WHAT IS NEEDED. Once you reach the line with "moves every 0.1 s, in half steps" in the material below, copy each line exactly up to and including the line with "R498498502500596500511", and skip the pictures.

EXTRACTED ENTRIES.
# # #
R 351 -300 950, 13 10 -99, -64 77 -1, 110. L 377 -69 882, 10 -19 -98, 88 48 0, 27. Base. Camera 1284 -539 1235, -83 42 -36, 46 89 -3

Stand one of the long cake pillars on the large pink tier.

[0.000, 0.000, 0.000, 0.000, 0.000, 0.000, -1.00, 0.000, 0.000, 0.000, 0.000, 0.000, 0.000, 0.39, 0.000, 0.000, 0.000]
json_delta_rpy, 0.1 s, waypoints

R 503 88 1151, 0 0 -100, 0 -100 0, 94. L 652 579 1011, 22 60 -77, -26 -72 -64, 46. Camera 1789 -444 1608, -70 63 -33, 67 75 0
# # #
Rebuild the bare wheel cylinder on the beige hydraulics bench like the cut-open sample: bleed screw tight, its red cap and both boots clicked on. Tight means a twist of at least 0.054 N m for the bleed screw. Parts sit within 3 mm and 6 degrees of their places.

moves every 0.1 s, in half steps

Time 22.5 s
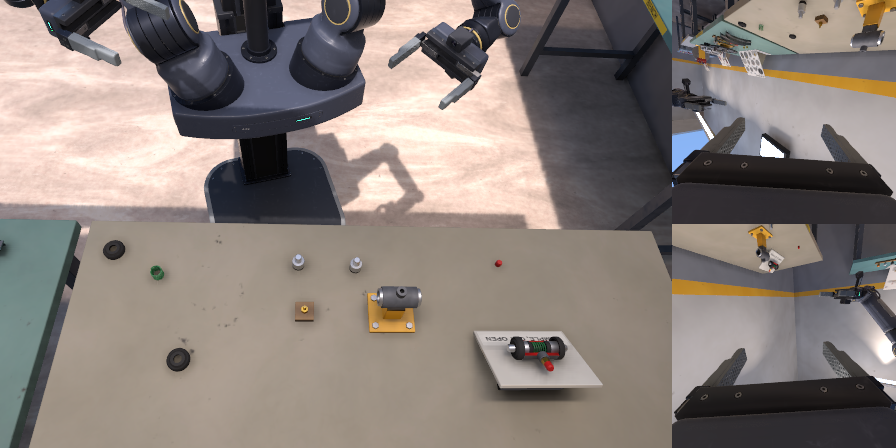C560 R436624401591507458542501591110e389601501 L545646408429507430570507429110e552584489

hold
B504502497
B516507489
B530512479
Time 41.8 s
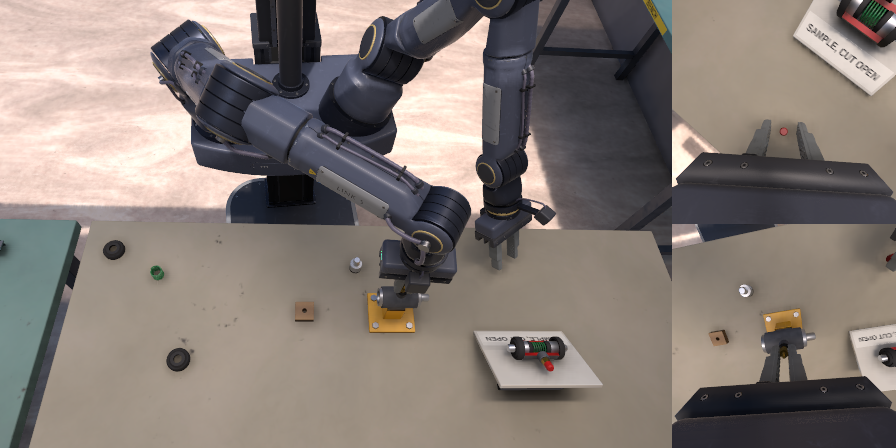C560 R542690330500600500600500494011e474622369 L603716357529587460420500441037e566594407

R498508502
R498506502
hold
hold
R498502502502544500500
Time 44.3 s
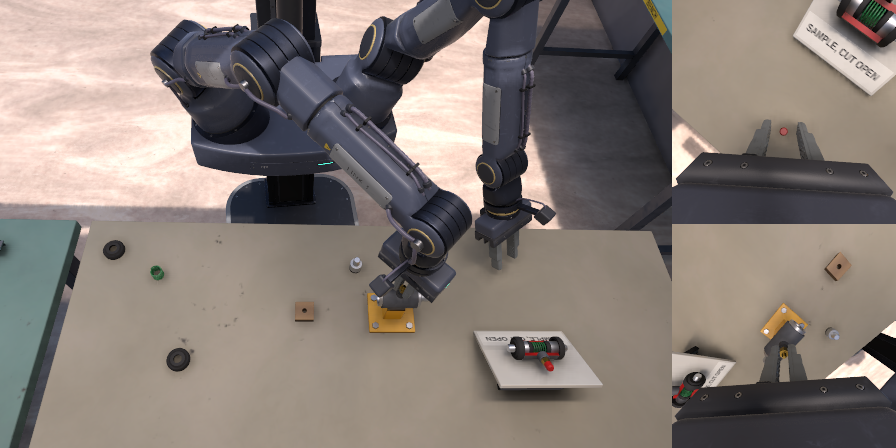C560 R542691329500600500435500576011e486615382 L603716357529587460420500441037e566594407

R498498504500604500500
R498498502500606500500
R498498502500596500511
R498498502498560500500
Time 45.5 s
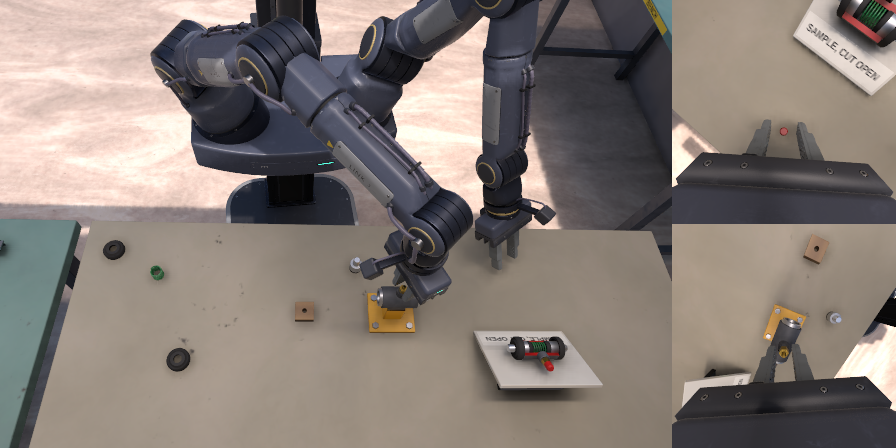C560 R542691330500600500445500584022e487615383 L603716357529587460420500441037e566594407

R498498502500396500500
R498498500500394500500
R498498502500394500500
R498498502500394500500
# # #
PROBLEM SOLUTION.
moves every 0.1 s, in half steps

Time 22.5 s
C560 R436624401591507458542501591110e389601501 L545646408429507430570507429110e552584489

hold
B504502497
B516507489
B530512479
Time 41.8 s
C560 R542690330500600500600500494011e474622369 L603716357529587460420500441037e566594407

R498508502
R498506502
hold
hold
R498502502502544500500
Time 44.3 s
C560 R542691329500600500435500576011e486615382 L603716357529587460420500441037e566594407

R498498504500604500500
R498498502500606500500
R498498502500596500511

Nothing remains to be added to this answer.